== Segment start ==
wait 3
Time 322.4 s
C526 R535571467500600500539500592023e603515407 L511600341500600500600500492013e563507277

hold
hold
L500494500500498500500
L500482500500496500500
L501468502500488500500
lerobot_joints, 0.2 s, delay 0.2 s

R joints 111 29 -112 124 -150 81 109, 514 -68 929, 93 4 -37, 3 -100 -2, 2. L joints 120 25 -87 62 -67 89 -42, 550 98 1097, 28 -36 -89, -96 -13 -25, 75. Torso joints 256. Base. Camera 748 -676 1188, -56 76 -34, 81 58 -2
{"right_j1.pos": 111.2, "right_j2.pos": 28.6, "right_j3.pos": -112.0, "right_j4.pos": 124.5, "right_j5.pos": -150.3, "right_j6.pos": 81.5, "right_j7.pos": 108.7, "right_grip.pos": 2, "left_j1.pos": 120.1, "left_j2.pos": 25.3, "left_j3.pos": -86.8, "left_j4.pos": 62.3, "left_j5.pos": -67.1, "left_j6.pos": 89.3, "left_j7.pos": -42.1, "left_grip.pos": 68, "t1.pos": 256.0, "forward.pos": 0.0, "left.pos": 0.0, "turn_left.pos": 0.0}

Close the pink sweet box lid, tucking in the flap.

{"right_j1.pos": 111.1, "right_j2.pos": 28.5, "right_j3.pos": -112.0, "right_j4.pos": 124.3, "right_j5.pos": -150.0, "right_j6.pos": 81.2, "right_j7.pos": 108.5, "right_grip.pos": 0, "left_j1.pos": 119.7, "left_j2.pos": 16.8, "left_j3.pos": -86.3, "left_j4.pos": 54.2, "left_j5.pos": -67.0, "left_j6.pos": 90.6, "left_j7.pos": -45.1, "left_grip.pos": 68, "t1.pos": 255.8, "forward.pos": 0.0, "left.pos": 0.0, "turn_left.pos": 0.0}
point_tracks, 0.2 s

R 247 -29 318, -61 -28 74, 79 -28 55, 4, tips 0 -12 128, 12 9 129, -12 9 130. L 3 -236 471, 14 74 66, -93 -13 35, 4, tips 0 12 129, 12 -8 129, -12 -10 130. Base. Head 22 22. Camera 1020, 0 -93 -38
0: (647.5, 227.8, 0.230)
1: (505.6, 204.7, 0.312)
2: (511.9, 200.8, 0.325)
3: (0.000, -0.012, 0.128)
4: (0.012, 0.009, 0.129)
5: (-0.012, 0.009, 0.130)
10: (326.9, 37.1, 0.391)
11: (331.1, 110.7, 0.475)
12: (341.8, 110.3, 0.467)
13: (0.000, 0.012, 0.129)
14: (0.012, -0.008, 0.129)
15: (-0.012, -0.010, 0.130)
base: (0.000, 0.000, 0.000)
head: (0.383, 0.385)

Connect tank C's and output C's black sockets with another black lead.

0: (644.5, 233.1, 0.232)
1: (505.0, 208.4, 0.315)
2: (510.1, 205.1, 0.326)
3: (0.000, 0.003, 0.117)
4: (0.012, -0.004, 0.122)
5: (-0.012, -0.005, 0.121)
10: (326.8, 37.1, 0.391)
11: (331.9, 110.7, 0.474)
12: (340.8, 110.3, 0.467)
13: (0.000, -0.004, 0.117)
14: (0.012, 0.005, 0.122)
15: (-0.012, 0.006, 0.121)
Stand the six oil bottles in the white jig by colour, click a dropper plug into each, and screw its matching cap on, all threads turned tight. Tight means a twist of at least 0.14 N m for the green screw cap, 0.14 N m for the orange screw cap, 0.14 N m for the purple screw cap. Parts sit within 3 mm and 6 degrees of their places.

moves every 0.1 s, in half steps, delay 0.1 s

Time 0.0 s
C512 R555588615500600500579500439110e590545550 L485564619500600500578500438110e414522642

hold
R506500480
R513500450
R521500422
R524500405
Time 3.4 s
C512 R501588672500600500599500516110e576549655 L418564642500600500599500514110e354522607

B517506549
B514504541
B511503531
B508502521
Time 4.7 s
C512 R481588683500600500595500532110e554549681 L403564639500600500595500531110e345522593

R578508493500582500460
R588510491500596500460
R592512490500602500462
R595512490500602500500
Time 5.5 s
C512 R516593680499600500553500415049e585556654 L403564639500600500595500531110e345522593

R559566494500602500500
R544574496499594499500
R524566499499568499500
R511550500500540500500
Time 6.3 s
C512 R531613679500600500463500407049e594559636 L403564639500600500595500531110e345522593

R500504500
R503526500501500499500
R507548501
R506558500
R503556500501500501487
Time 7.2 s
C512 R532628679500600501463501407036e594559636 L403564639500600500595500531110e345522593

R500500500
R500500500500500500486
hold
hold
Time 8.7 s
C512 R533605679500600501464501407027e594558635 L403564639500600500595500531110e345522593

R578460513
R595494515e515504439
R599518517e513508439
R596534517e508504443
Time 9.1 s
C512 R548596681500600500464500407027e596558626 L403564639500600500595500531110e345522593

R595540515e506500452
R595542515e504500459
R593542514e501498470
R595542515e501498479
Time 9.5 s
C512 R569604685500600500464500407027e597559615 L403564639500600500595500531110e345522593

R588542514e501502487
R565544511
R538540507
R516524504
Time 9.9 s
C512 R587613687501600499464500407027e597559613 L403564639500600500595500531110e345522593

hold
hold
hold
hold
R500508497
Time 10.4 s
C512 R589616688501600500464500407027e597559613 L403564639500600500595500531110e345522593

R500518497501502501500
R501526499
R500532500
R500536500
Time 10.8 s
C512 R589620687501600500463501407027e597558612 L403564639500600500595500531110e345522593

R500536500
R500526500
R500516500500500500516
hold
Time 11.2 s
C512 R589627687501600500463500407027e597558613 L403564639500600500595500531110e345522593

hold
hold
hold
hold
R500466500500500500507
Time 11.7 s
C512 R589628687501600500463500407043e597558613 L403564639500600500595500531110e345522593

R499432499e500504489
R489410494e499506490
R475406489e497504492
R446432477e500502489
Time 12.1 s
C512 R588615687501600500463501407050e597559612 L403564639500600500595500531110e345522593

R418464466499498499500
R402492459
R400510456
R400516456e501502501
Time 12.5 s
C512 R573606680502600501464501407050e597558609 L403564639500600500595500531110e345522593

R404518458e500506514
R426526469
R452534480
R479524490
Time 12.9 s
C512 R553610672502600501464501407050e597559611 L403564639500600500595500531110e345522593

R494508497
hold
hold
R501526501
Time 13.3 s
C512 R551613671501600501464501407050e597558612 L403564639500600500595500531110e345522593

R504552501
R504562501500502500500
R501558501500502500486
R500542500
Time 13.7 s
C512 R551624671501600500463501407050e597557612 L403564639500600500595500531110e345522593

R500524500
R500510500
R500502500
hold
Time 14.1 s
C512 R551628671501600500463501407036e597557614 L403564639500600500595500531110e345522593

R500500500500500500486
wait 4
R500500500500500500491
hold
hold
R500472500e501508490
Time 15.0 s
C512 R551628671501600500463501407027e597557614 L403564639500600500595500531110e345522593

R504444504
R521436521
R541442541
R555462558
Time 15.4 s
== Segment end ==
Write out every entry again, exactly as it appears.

wait 3
Time 322.4 s
C526 R535571467500600500539500592023e603515407 L511600341500600500600500492013e563507277

hold
hold
L500494500500498500500
L500482500500496500500
L501468502500488500500
lerobot_joints, 0.2 s, delay 0.2 s

R joints 111 29 -112 124 -150 81 109, 514 -68 929, 93 4 -37, 3 -100 -2, 2. L joints 120 25 -87 62 -67 89 -42, 550 98 1097, 28 -36 -89, -96 -13 -25, 75. Torso joints 256. Base. Camera 748 -676 1188, -56 76 -34, 81 58 -2
{"right_j1.pos": 111.2, "right_j2.pos": 28.6, "right_j3.pos": -112.0, "right_j4.pos": 124.5, "right_j5.pos": -150.3, "right_j6.pos": 81.5, "right_j7.pos": 108.7, "right_grip.pos": 2, "left_j1.pos": 120.1, "left_j2.pos": 25.3, "left_j3.pos": -86.8, "left_j4.pos": 62.3, "left_j5.pos": -67.1, "left_j6.pos": 89.3, "left_j7.pos": -42.1, "left_grip.pos": 68, "t1.pos": 256.0, "forward.pos": 0.0, "left.pos": 0.0, "turn_left.pos": 0.0}

Close the pink sweet box lid, tucking in the flap.

{"right_j1.pos": 111.1, "right_j2.pos": 28.5, "right_j3.pos": -112.0, "right_j4.pos": 124.3, "right_j5.pos": -150.0, "right_j6.pos": 81.2, "right_j7.pos": 108.5, "right_grip.pos": 0, "left_j1.pos": 119.7, "left_j2.pos": 16.8, "left_j3.pos": -86.3, "left_j4.pos": 54.2, "left_j5.pos": -67.0, "left_j6.pos": 90.6, "left_j7.pos": -45.1, "left_grip.pos": 68, "t1.pos": 255.8, "forward.pos": 0.0, "left.pos": 0.0, "turn_left.pos": 0.0}
point_tracks, 0.2 s

R 247 -29 318, -61 -28 74, 79 -28 55, 4, tips 0 -12 128, 12 9 129, -12 9 130. L 3 -236 471, 14 74 66, -93 -13 35, 4, tips 0 12 129, 12 -8 129, -12 -10 130. Base. Head 22 22. Camera 1020, 0 -93 -38
0: (647.5, 227.8, 0.230)
1: (505.6, 204.7, 0.312)
2: (511.9, 200.8, 0.325)
3: (0.000, -0.012, 0.128)
4: (0.012, 0.009, 0.129)
5: (-0.012, 0.009, 0.130)
10: (326.9, 37.1, 0.391)
11: (331.1, 110.7, 0.475)
12: (341.8, 110.3, 0.467)
13: (0.000, 0.012, 0.129)
14: (0.012, -0.008, 0.129)
15: (-0.012, -0.010, 0.130)
base: (0.000, 0.000, 0.000)
head: (0.383, 0.385)

Connect tank C's and output C's black sockets with another black lead.

0: (644.5, 233.1, 0.232)
1: (505.0, 208.4, 0.315)
2: (510.1, 205.1, 0.326)
3: (0.000, 0.003, 0.117)
4: (0.012, -0.004, 0.122)
5: (-0.012, -0.005, 0.121)
10: (326.8, 37.1, 0.391)
11: (331.9, 110.7, 0.474)
12: (340.8, 110.3, 0.467)
13: (0.000, -0.004, 0.117)
14: (0.012, 0.005, 0.122)
15: (-0.012, 0.006, 0.121)
Stand the six oil bottles in the white jig by colour, click a dropper plug into each, and screw its matching cap on, all threads turned tight. Tight means a twist of at least 0.14 N m for the green screw cap, 0.14 N m for the orange screw cap, 0.14 N m for the purple screw cap. Parts sit within 3 mm and 6 degrees of their places.

moves every 0.1 s, in half steps, delay 0.1 s

Time 0.0 s
C512 R555588615500600500579500439110e590545550 L485564619500600500578500438110e414522642

hold
R506500480
R513500450
R521500422
R524500405
Time 3.4 s
C512 R501588672500600500599500516110e576549655 L418564642500600500599500514110e354522607

B517506549
B514504541
B511503531
B508502521
Time 4.7 s
C512 R481588683500600500595500532110e554549681 L403564639500600500595500531110e345522593

R578508493500582500460
R588510491500596500460
R592512490500602500462
R595512490500602500500
Time 5.5 s
C512 R516593680499600500553500415049e585556654 L403564639500600500595500531110e345522593

R559566494500602500500
R544574496499594499500
R524566499499568499500
R511550500500540500500
Time 6.3 s
C512 R531613679500600500463500407049e594559636 L403564639500600500595500531110e345522593

R500504500
R503526500501500499500
R507548501
R506558500
R503556500501500501487
Time 7.2 s
C512 R532628679500600501463501407036e594559636 L403564639500600500595500531110e345522593

R500500500
R500500500500500500486
hold
hold
Time 8.7 s
C512 R533605679500600501464501407027e594558635 L403564639500600500595500531110e345522593

R578460513
R595494515e515504439
R599518517e513508439
R596534517e508504443
Time 9.1 s
C512 R548596681500600500464500407027e596558626 L403564639500600500595500531110e345522593

R595540515e506500452
R595542515e504500459
R593542514e501498470
R595542515e501498479
Time 9.5 s
C512 R569604685500600500464500407027e597559615 L403564639500600500595500531110e345522593

R588542514e501502487
R565544511
R538540507
R516524504
Time 9.9 s
C512 R587613687501600499464500407027e597559613 L403564639500600500595500531110e345522593

hold
hold
hold
hold
R500508497
Time 10.4 s
C512 R589616688501600500464500407027e597559613 L403564639500600500595500531110e345522593

R500518497501502501500
R501526499
R500532500
R500536500
Time 10.8 s
C512 R589620687501600500463501407027e597558612 L403564639500600500595500531110e345522593

R500536500
R500526500
R500516500500500500516
hold
Time 11.2 s
C512 R589627687501600500463500407027e597558613 L403564639500600500595500531110e345522593

hold
hold
hold
hold
R500466500500500500507
Time 11.7 s
C512 R589628687501600500463500407043e597558613 L403564639500600500595500531110e345522593

R499432499e500504489
R489410494e499506490
R475406489e497504492
R446432477e500502489
Time 12.1 s
C512 R588615687501600500463501407050e597559612 L403564639500600500595500531110e345522593

R418464466499498499500
R402492459
R400510456
R400516456e501502501
Time 12.5 s
C512 R573606680502600501464501407050e597558609 L403564639500600500595500531110e345522593

R404518458e500506514
R426526469
R452534480
R479524490
Time 12.9 s
C512 R553610672502600501464501407050e597559611 L403564639500600500595500531110e345522593

R494508497
hold
hold
R501526501
Time 13.3 s
C512 R551613671501600501464501407050e597558612 L403564639500600500595500531110e345522593

R504552501
R504562501500502500500
R501558501500502500486
R500542500
Time 13.7 s
C512 R551624671501600500463501407050e597557612 L403564639500600500595500531110e345522593

R500524500
R500510500
R500502500
hold
Time 14.1 s
C512 R551628671501600500463501407036e597557614 L403564639500600500595500531110e345522593

R500500500500500500486
wait 4
R500500500500500500491
hold
hold
R500472500e501508490
Time 15.0 s
C512 R551628671501600500463501407027e597557614 L403564639500600500595500531110e345522593

R504444504
R521436521
R541442541
R555462558
Time 15.4 s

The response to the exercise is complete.